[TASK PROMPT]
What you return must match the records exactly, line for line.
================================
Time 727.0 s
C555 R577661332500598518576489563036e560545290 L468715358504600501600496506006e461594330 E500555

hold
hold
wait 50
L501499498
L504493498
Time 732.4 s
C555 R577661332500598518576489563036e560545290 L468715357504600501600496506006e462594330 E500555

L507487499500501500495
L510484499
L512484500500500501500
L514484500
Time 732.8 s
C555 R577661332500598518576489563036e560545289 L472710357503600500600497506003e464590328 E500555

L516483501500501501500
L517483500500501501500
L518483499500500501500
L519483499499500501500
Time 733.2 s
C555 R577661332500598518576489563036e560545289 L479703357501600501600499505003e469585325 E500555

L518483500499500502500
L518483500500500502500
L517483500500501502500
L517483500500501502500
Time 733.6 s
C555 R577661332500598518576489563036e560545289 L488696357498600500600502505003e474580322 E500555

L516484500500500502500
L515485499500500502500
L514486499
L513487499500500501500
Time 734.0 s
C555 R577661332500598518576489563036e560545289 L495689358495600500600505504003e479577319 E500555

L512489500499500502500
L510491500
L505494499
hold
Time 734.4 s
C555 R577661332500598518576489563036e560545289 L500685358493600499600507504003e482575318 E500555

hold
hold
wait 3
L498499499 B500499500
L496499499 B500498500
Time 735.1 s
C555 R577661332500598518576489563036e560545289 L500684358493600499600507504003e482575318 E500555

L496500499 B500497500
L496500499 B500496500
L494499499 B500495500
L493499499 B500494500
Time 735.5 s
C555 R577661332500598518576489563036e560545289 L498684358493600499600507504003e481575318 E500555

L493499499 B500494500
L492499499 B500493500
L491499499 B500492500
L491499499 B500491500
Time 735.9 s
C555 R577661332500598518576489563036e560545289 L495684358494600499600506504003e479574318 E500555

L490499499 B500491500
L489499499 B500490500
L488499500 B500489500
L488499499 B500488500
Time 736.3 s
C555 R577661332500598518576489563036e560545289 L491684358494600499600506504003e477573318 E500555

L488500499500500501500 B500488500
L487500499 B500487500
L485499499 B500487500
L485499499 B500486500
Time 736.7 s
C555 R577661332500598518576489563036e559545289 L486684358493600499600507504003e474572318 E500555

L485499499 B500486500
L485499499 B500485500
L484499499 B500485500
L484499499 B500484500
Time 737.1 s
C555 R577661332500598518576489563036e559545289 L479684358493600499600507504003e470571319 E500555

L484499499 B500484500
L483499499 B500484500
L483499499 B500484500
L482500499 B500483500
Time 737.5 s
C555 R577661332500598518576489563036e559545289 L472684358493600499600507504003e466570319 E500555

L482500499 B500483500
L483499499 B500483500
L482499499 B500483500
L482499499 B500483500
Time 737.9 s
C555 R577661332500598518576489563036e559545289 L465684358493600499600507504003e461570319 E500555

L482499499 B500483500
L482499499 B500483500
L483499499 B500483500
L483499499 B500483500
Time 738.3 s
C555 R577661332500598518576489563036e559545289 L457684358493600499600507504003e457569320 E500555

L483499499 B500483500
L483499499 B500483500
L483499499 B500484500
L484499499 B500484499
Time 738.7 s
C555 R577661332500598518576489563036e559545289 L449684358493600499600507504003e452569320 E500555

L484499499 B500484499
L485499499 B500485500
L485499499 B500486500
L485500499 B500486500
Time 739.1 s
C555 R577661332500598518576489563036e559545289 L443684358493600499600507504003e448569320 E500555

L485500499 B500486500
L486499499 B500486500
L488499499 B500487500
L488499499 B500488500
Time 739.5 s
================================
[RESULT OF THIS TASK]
Time 727.0 s
C555 R577661332500598518576489563036e560545290 L468715358504600501600496506006e461594330 E500555

hold
hold
wait 50
L501499498
L504493498
Time 732.4 s
C555 R577661332500598518576489563036e560545290 L468715357504600501600496506006e462594330 E500555

L507487499500501500495
L510484499
L512484500500500501500
L514484500
Time 732.8 s
C555 R577661332500598518576489563036e560545289 L472710357503600500600497506003e464590328 E500555

L516483501500501501500
L517483500500501501500
L518483499500500501500
L519483499499500501500
Time 733.2 s
C555 R577661332500598518576489563036e560545289 L479703357501600501600499505003e469585325 E500555

L518483500499500502500
L518483500500500502500
L517483500500501502500
L517483500500501502500
Time 733.6 s
C555 R577661332500598518576489563036e560545289 L488696357498600500600502505003e474580322 E500555

L516484500500500502500
L515485499500500502500
L514486499
L513487499500500501500
Time 734.0 s
C555 R577661332500598518576489563036e560545289 L495689358495600500600505504003e479577319 E500555

L512489500499500502500
L510491500
L505494499
hold
Time 734.4 s
C555 R577661332500598518576489563036e560545289 L500685358493600499600507504003e482575318 E500555

hold
hold
wait 3
L498499499 B500499500
L496499499 B500498500
Time 735.1 s
C555 R577661332500598518576489563036e560545289 L500684358493600499600507504003e482575318 E500555

L496500499 B500497500
L496500499 B500496500
L494499499 B500495500
L493499499 B500494500
Time 735.5 s
C555 R577661332500598518576489563036e560545289 L498684358493600499600507504003e481575318 E500555

L493499499 B500494500
L492499499 B500493500
L491499499 B500492500
L491499499 B500491500
Time 735.9 s
C555 R577661332500598518576489563036e560545289 L495684358494600499600506504003e479574318 E500555

L490499499 B500491500
L489499499 B500490500
L488499500 B500489500
L488499499 B500488500
Time 736.3 s
C555 R577661332500598518576489563036e560545289 L491684358494600499600506504003e477573318 E500555

L488500499500500501500 B500488500
L487500499 B500487500
L485499499 B500487500
L485499499 B500486500
Time 736.7 s
C555 R577661332500598518576489563036e559545289 L486684358493600499600507504003e474572318 E500555

L485499499 B500486500
L485499499 B500485500
L484499499 B500485500
L484499499 B500484500
Time 737.1 s
C555 R577661332500598518576489563036e559545289 L479684358493600499600507504003e470571319 E500555

L484499499 B500484500
L483499499 B500484500
L483499499 B500484500
L482500499 B500483500
Time 737.5 s
C555 R577661332500598518576489563036e559545289 L472684358493600499600507504003e466570319 E500555

L482500499 B500483500
L483499499 B500483500
L482499499 B500483500
L482499499 B500483500
Time 737.9 s
C555 R577661332500598518576489563036e559545289 L465684358493600499600507504003e461570319 E500555

L482499499 B500483500
L482499499 B500483500
L483499499 B500483500
L483499499 B500483500
Time 738.3 s
C555 R577661332500598518576489563036e559545289 L457684358493600499600507504003e457569320 E500555

L483499499 B500483500
L483499499 B500483500
L483499499 B500484500
L484499499 B500484499
Time 738.7 s
C555 R577661332500598518576489563036e559545289 L449684358493600499600507504003e452569320 E500555

L484499499 B500484499
L485499499 B500485500
L485499499 B500486500
L485500499 B500486500
Time 739.1 s
C555 R577661332500598518576489563036e559545289 L443684358493600499600507504003e448569320 E500555

L485500499 B500486500
L486499499 B500486500
L488499499 B500487500
L488499499 B500488500
Time 739.5 s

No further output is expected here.